Никогда не славь смерть,
не славь смерть, приносимую человеком человеку,
не славь то, что постыдно.
Но имей мужество сказать: «Пошел к черту!» —
если кто-то во имя так называемых убеждений
призовет к убийству ближнего твоего; уж тогда,
воистину, лучше грабитель,
убивающий без всяких догм.
О, унизительная жажда самоунижения,
тоска по кату, голос тайного страха,
тоска всех слишком зыбких догм!
Обнажи главу, человече, и почти память жертв!

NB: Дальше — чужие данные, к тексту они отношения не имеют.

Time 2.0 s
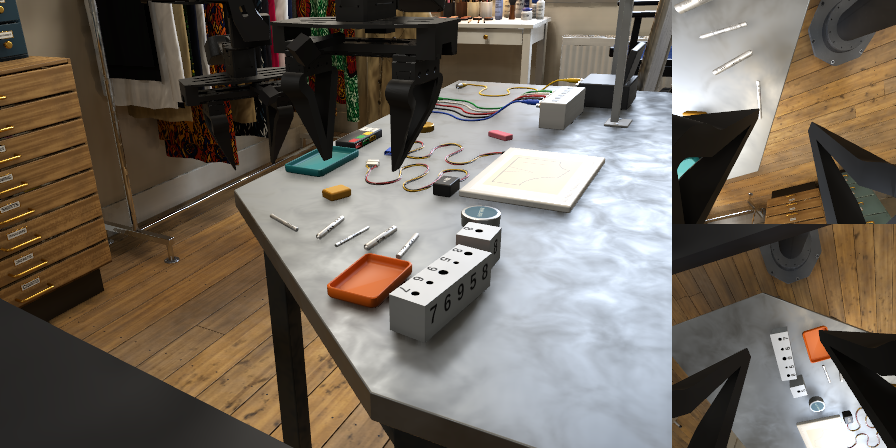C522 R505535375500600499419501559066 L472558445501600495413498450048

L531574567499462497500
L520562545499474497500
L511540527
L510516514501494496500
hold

Дурное тяготеет к дурному;
призрачно-жуткие человеческие жертвы —
кто их приносит? Призраки.
Вот он, призрак, сама недозволенность:
стоит в комнате, Насвистывает,
обыватель-призрак, приученный к порядку!
Он умеет читать и писать,
он пользуется зубной щеткой,
идет к врачу, если вдруг заболел,
чтит иной раз отца и мать,
но вообще озабочен лишь самим собой
и все же он призрак.
Порожденье вчерашнего дня, он гордится своей романтической жилкой, он предан всему вчерашнему, но и сегодняшней выгоды не упустит, чуя ее нутром; призрак, однако не дух, во плоти, но без крови— и именно потому кровожадный в беззлобно-тупой своей деловитости; жадный до догм, до удобных лозунгов, он движим ими, как кукла на нитках,— в том числе и на нитках прогресса; но всегда он и трус и убийца вместе, он, образец добродетели, он, обыватель; горе нам, горе!
О, обыватель — это само бесовство! Его мечта техника, наисовершеннейшая, наисовременнейшая и направленная исключительно на вчерашние цели; его мечта технически безукоризненный китч; его мечта -— профессиональное бесовство виртуоза, скрипкой услаждающего слух его, романтический фейерверк бутафорских блесток, оперное море огней; его мечта—дешевый блеск.
Ах, припомните бывало,
сколько страху нагонял он,
кайзер лавочников наших!
Прочь с дороги лимузина,
допотопная берлина!
Вот он мчит, смешон и страшен,
апокалипсис с мотором,
хлам барокко, черный ворон,
горностаевый папаша.
А это ведь было только начало,
и когда тремя десятилетьями позже
нагрянул изверг и разверз глотку,
изрыгая речь, словно мерзкую слизь,
мы все онемели; иссохло Слово,
и будто навек нас лишили возможности
понимать друг друга;
на поэтов смотрели как на презренных фигляров,
что плоды превращают в увядшие розы.
Смех застрял у нас в горле, и мы увидали
маску ужаса, кладбищенский китч,
налепленный лавочнику-палачу на лицо
маска на маске, личина на мертвечине,
лик бесслезности.
Революции, однако, эти возмущения естества против извращений естества, против призрачности и вопиющей недозволенности, но также и против многообразия убеждений, которое они жаждут выжечь дотла мрачно-свирепым огнем террора и насильственного обращения, революции сами становятся призрачными, ибо всякий террор порождает власть нового обывателя, обывателя от революции, пользующегося плодами революции, виртуозного мастера террора, трижды окаянного осквернителя всякой справедливости; горе нам, горе!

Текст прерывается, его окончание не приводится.